项载毓¹, 莫继良², 贺德强¹, 朱松³, 翟财周³, 杜利清³

1. 广西大学机械工程学院南宁 530004;
2. 西南交通大学牵引动力国家重点实验室成都 610031;
3. 中车戚墅堰机车车辆工艺研究所有限公司常州 213011)

收稿日期:2023-03-10 修回日期:2023-10-14 出版日期:2024-03-05 发布日期:2024-05-30
通讯作者: 项载毓，男，1988年出生，博士，助理教授，硕士研究生导师。主要研究方向为摩擦自激振动、界面摩擦学行为调控。E-mailzaiyu-xiang@gxu.edu.cn
作者简介:莫继良，男，1982年出生，博士，研究员，博士研究生导师。主要研究方向为高端装备减振降噪，摩擦学及表面工程。E-mailjlmo@swjtu.cn
基金资助:
国家自然科学基金(52305187, U22A20181)、牵引动力国家重点实验室自主研究课题(2020TPL-T06)和四川省科技计划(2020JDTD0012)资助项目。

Friction-induced Vibration and Noise Reduction of High-speed Train Braking via a Sandwich Damping

XIANG Zaiyu¹, MO Jiliang², HE Deqiang¹, ZHU Song³, ZHAI Caizhou³, DU Liqing³

1. School of Mechanical Engineering, Guangxi University, Nanning 530004;
2. Traction Power State Key Laboratory, Southwest Jiaotong University, Chengdu 610031;
3. CRRC Qishuyan Institute Co., Ltd., Changzhou 213011

Received:2023-03-10 Revised:2023-10-14 Online:2024-03-05 Published:2024-05-30

摘要/Abstract

摘要： 针对高速列车制动系统在列车低运行速度、强制动盘/片摩擦作用时存在的制动尖叫噪声问题，设计了一种三明治阻尼结构以实现制动尖叫噪声的抑制以及摩擦自激振动能量的收集。在自主研制的高速列车制动性能模拟试验台上开展制动摩擦学试验，并基于该试验装置开展摩擦块磨损及瞬态动力学分析，研究三明治阻尼结构对摩擦块表面磨损、制动界面接触及制动系统动力学行为和输出电压特性的影响。结果表明，三明治阻尼结构能够有效抑制制动摩擦振动噪声并显著影响其产生和演变，且依托自身良好的变形能力将制动摩擦振动能量转换为电能；三明治阻尼结构能够显著减小摩擦块的偏磨角度，改善摩擦块表面摩擦磨损特性和制动界面接触行为，减少制动摩擦热的产生和聚集；三明治阻尼结构良好的弹性变形能力可实现制动盘与摩擦块接触状态的实时调整，进而建立稳定的界面接触关系，使得摩擦块表面均匀磨损且整体处于滑动摩擦状态，最终实现了制动系统摩擦自激振动的有效抑制。

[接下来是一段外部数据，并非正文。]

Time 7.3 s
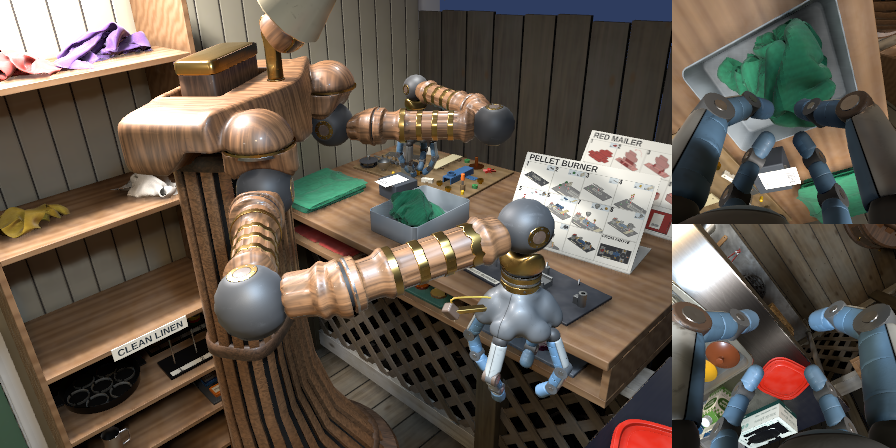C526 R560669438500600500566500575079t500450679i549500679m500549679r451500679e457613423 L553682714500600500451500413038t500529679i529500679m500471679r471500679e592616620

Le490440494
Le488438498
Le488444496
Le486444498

关键词: 高速列车, 三明治阻尼, 摩擦振动噪声, 振动抑制, 能量收集

Abstract: Considering the severe brake squeal noise generated at the brake pad/disc interface when the train brakes at low running speed, elastic damping shims and piezoelectric elements are designed into a sandwich-like damping aiming at reducing the brake squeal noise and harvesting energy from the friction-induced vibrations simultaneously. Braking tribology tests are performed using the self-developed high-speed train brake dynameter, meanwhile wear and transient dynamic analysis are conducted through finite element method. The influences of the sandwich damping on the surface wear of the friction block and the contact behavior at the brake interface, as well as the output voltage are comprehensively studied. The results indicate that the sandwich damping can effectively reduce the brake squeal noise due to its damping characteristics, meanwhile, significant voltage signal is detected during the brake process, indicating the satisfactory energy conversion performance of the sandwich damping. Based on the experiments and the finite element simulations, it is found that the damping shims can significantly reduce the eccentric wear of the friction block, thereby improving the contact behavior at the brake interface and reducing friction thermal concentration. The flexible damping shims can modify the contact state between the brake disc and friction block in real time, resulting in uniform wear on the pad surface. Therefore, the friction-induced vibration of the brake system is reduced.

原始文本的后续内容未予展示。